Time Saving Tips To Get Out Of The House On Time

Parents share their tips for getting out of the house on time as easily, quickly, calmly, and pain-free as possible.

From the original poster: "Getting out of the house is always a scramble and I’m hoping to get some tips for saving time in the morning that folks do...".

 

 1. No playing or distractions until the kids are all ready - even if that means playing video games with hats, coats, and gloves on:

"We eat breakfast and then everyone gets dressed. The children (10 and 11) are allowed to play only once they have bags packed, teeth brushed, shoes on and coats etc at the ready by the front door. My son often plays Minecraft for 20mins. He sits there with his coat and hat on, which is hilarious. But it works as he is the procrastinator."

"We do lots of the same...coats, gloves and shoes being organized and near the door."

 

2. Plan as much as you can the night before:

 "More stuff ahead -- we pack the backpack the night before -- gym shoes, notebook, permissions slips, extra snack on after-school days, etc. And if I'm really on top of things I check the weather to see if we need to get rain or snowboots out, etc.  When we make pancakes, french toast or waffles on the weekend I make enough to last the week. pancakes/French toast reheat in the micro in 20 seconds and waffles reheat nicely in the toaster. if I make oatmeal I make enough for 2-3 days. When we have to boil eggs for any reason we boil a few extra because my daughter will eat those for breakfast (or lunch)."

"As a consultant who often works from home, my time saving tip is straightening up the apartment a bit right before going to sleep and then being efficient while the coffee is brewing in the morning--doing dishes etc. so that when I get home after dropping off at school I can get straight to work and I am not distracted by clutter."

"Laying out the clothes the night before is crucial here and dressing before breakfast."
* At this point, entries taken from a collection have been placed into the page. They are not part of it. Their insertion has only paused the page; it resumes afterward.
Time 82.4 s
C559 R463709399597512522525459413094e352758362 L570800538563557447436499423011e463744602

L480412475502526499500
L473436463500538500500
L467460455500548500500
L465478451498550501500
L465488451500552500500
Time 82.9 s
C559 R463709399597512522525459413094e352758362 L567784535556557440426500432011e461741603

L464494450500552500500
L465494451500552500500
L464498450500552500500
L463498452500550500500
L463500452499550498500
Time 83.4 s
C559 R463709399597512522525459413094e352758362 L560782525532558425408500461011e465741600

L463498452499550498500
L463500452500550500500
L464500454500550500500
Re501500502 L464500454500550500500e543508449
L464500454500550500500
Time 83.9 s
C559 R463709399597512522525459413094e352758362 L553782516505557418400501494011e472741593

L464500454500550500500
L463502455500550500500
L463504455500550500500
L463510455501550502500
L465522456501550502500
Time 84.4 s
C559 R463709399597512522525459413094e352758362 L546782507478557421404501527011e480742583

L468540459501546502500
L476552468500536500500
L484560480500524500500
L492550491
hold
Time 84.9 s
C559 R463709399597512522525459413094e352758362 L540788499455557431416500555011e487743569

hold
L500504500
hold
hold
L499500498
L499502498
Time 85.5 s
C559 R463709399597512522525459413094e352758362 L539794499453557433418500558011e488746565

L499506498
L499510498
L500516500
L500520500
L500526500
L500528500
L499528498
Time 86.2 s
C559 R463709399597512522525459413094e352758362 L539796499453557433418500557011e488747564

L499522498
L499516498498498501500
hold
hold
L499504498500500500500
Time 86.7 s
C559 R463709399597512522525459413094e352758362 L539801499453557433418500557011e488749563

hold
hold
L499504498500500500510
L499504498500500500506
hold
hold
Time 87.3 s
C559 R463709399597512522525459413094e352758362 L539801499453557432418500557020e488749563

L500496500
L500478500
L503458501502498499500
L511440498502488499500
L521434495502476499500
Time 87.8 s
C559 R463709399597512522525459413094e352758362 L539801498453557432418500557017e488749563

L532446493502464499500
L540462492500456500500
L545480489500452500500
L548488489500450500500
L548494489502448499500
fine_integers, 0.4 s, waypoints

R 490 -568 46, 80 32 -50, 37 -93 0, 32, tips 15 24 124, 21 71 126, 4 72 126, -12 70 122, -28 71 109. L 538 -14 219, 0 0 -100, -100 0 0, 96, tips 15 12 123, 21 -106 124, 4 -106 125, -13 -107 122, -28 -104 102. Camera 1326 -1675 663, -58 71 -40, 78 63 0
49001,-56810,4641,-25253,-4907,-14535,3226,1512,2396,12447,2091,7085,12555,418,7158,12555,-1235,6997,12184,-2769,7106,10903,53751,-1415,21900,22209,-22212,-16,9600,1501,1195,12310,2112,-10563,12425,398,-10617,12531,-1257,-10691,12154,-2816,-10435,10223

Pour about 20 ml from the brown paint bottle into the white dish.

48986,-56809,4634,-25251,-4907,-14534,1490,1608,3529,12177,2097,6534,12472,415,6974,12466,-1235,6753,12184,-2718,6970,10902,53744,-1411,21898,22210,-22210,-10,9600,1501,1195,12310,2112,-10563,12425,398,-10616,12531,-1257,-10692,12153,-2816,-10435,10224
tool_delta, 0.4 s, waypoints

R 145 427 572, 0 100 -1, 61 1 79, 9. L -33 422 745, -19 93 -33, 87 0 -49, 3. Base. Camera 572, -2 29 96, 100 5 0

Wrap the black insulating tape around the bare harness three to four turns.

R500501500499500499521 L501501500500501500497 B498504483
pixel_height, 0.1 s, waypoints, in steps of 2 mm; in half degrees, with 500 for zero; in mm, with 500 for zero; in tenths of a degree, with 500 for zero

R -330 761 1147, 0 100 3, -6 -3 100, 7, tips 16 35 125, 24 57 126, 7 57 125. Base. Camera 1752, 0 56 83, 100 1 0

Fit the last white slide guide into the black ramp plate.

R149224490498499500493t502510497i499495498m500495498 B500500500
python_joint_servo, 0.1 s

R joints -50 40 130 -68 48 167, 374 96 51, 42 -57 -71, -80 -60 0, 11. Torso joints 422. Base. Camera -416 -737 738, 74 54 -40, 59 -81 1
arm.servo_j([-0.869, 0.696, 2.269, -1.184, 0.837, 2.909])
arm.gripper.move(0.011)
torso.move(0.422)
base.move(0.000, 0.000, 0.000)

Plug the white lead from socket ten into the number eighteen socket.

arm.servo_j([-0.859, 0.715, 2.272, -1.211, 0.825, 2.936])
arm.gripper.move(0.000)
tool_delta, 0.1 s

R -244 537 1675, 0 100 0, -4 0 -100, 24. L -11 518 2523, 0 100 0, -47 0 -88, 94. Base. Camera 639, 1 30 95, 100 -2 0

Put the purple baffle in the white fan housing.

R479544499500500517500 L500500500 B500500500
"I do some lunch prep the night before. It's a huge help to have that little bit done. I make a sandwich the night before for one girl, put some cheese in a container for the other one (of course they couldn't make it easy and like the same thing for lunch!) I put some crackers/other snacky things in pouches. Veg and dip for one, fruit for the other. I'm happy to know that a PB & J (almond butter for us) sandwich will stay good in the fridge--I thought it would get soggy. Thanks! I will now make two at a time!  My girls get dressed before breakfast; it's easier for us. If they have breakfast in their nightclothes, they dawdle a little more as they're getting dressed, whereas if they can't eat until they get dressed, it puts more spring in their step. We don't always pick out clothes the night before, but when we do, it's much smoother the next morning. I also prep the coffeemaker the night before, so I just push the button when I get to the kitchen."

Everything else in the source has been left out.